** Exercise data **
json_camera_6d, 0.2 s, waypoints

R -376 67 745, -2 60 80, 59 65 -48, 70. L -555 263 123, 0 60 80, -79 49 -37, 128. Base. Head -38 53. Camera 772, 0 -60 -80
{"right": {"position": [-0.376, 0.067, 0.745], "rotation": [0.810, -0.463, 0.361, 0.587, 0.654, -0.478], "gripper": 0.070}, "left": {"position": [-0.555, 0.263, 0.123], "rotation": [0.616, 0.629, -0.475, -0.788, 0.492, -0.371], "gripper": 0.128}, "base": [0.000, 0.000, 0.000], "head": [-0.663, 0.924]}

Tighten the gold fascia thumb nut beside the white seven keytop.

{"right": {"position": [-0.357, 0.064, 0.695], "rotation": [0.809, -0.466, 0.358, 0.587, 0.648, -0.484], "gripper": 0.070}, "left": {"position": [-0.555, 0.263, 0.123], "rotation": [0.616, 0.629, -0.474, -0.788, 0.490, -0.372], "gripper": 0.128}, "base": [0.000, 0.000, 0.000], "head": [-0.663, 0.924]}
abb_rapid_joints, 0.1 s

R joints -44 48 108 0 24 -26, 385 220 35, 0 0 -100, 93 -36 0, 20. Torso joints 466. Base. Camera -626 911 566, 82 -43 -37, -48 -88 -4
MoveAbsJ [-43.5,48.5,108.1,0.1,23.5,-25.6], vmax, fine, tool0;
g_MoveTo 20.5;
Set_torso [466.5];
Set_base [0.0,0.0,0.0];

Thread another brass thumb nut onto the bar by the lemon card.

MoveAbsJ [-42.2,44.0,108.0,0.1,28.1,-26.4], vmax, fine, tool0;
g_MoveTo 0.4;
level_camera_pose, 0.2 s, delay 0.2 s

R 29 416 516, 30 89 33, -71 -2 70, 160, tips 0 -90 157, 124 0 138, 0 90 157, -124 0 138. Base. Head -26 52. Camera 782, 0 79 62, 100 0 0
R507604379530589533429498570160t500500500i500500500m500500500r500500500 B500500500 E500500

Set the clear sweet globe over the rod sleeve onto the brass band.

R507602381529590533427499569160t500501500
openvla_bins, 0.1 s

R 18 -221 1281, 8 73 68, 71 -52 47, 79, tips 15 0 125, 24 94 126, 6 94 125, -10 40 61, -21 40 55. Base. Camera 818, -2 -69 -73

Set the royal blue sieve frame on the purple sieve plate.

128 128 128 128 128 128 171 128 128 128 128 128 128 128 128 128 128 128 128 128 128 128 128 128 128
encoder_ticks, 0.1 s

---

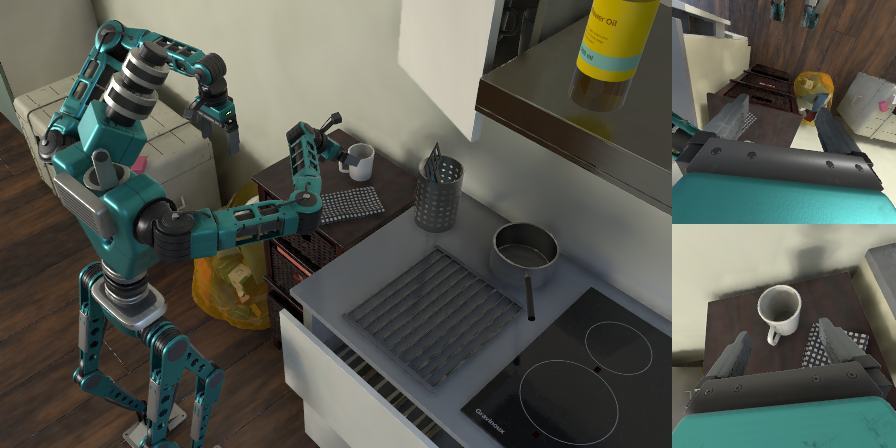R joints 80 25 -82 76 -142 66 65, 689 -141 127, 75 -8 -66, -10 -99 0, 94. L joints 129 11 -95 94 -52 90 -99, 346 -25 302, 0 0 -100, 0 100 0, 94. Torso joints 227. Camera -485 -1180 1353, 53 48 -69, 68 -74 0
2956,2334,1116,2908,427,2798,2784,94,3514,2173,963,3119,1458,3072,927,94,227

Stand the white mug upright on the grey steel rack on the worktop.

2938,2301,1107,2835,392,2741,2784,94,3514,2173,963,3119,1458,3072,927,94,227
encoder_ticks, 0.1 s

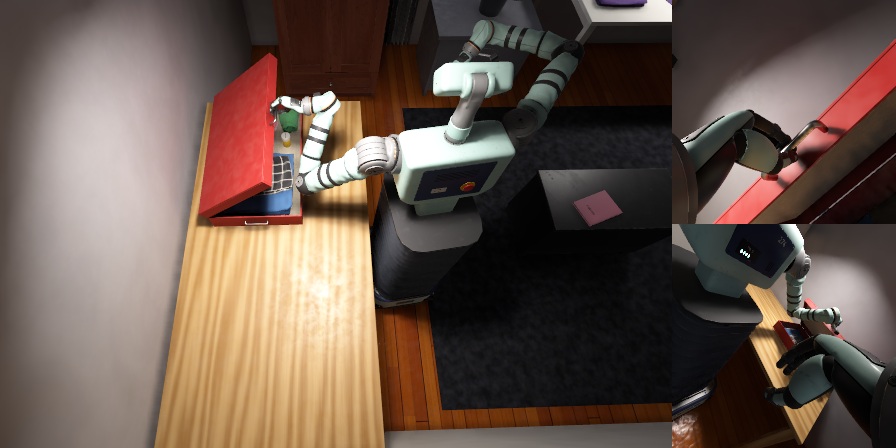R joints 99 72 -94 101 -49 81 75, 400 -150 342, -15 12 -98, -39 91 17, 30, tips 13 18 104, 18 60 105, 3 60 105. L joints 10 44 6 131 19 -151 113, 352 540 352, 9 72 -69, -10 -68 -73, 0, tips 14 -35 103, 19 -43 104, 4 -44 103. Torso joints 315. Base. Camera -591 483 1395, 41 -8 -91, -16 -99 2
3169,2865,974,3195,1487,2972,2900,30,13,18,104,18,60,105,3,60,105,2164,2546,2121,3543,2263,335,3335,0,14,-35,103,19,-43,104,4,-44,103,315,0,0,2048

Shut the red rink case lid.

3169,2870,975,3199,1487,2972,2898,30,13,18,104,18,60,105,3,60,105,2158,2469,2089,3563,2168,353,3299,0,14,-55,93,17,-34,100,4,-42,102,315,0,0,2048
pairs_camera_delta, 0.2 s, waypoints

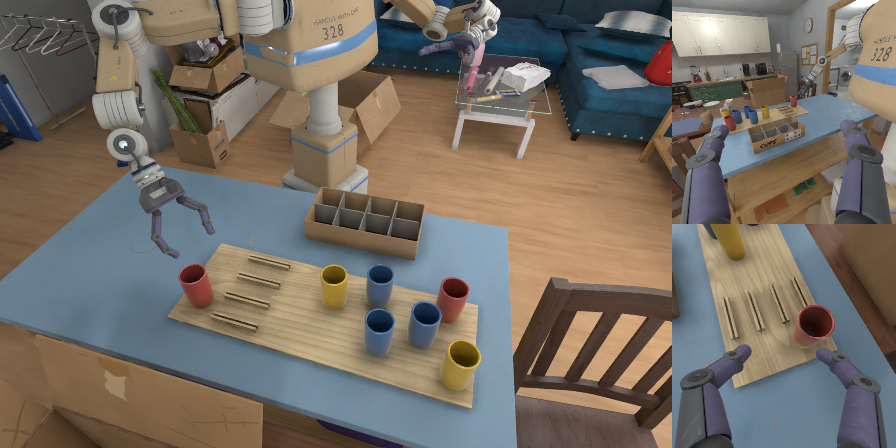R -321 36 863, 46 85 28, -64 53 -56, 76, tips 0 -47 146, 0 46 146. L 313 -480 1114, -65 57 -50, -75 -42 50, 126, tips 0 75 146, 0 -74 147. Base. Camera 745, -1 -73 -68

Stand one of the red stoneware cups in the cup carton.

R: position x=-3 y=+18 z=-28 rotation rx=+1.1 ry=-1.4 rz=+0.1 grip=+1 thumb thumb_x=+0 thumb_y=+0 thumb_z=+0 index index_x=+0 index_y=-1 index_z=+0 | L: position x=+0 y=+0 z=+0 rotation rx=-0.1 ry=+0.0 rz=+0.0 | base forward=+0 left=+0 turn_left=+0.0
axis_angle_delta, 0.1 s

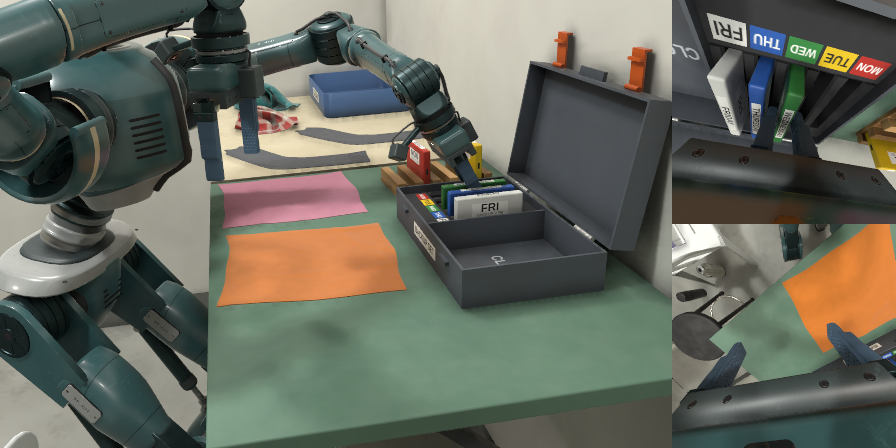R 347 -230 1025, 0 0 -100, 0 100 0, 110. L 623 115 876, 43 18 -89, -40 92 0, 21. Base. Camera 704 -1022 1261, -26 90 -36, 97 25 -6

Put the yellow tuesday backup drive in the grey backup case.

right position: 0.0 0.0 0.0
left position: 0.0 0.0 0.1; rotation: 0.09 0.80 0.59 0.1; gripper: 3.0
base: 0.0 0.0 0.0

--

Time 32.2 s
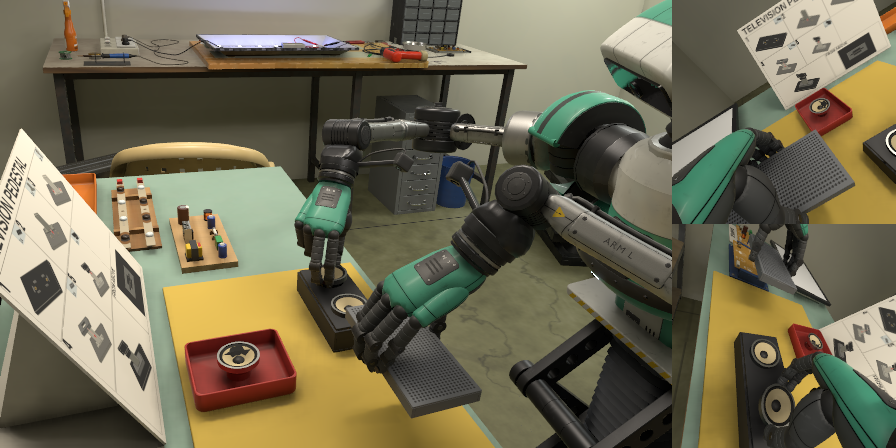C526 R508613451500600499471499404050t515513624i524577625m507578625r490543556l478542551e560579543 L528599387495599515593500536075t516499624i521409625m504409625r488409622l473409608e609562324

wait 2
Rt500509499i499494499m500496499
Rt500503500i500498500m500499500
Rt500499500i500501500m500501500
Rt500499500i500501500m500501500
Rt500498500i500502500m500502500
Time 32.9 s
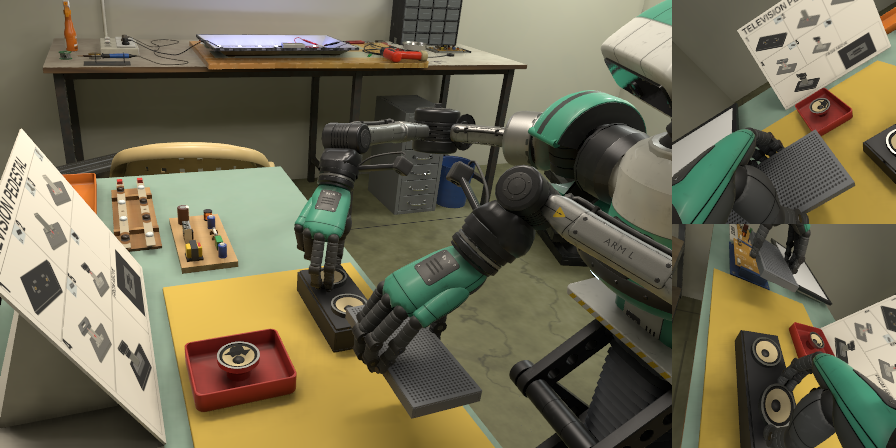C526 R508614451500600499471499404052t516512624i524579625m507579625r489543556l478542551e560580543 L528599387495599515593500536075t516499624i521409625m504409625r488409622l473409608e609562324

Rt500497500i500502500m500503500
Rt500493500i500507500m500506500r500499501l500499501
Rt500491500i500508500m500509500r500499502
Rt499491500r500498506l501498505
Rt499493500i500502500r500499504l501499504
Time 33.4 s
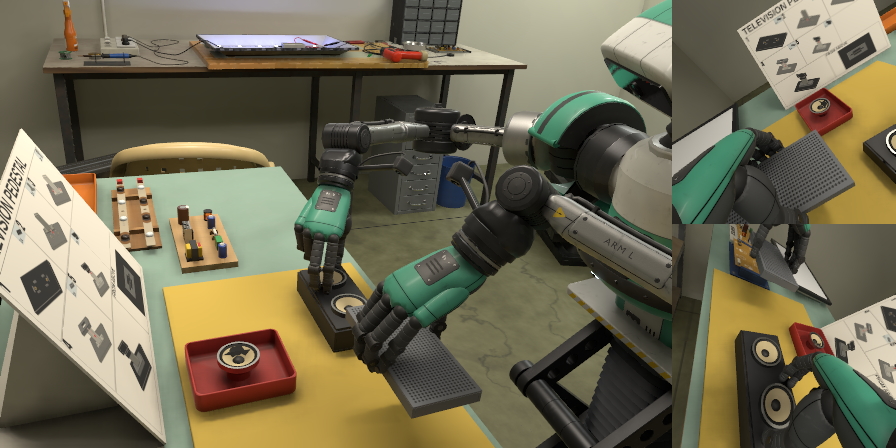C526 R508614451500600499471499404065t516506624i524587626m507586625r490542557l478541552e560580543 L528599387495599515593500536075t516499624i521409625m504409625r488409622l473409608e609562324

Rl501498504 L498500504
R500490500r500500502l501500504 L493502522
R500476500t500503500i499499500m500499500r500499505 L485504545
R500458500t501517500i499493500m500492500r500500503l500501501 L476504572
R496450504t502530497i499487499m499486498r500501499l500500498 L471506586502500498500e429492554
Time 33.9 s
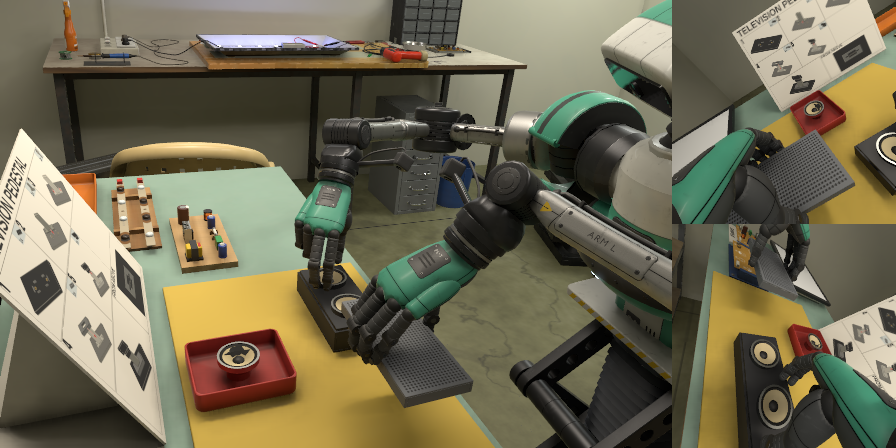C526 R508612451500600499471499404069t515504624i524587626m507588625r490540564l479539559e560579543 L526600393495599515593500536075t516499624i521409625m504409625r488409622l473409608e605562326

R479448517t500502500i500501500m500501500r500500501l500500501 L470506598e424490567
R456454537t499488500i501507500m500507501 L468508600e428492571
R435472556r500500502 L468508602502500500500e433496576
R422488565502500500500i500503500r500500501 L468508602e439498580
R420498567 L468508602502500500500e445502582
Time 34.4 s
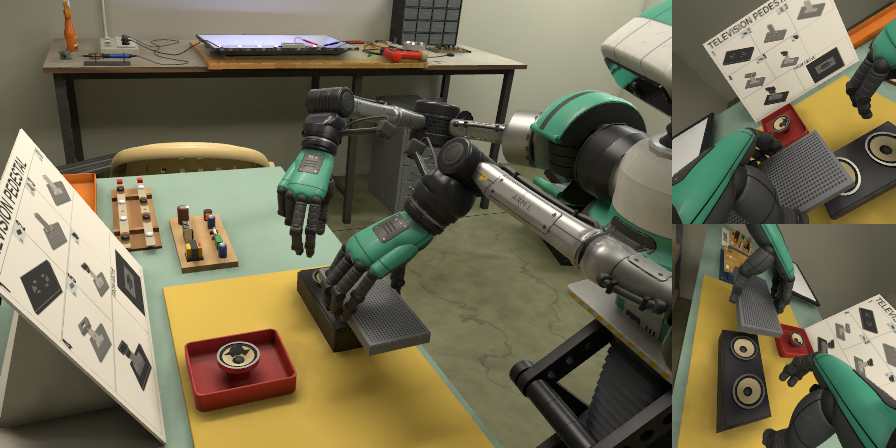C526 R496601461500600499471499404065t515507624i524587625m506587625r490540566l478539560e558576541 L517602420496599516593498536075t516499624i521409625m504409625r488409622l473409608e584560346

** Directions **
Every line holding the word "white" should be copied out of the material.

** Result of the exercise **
Tighten the gold fascia thumb nut beside the white seven keytop.
Stand the white mug upright on the grey steel rack on the worktop.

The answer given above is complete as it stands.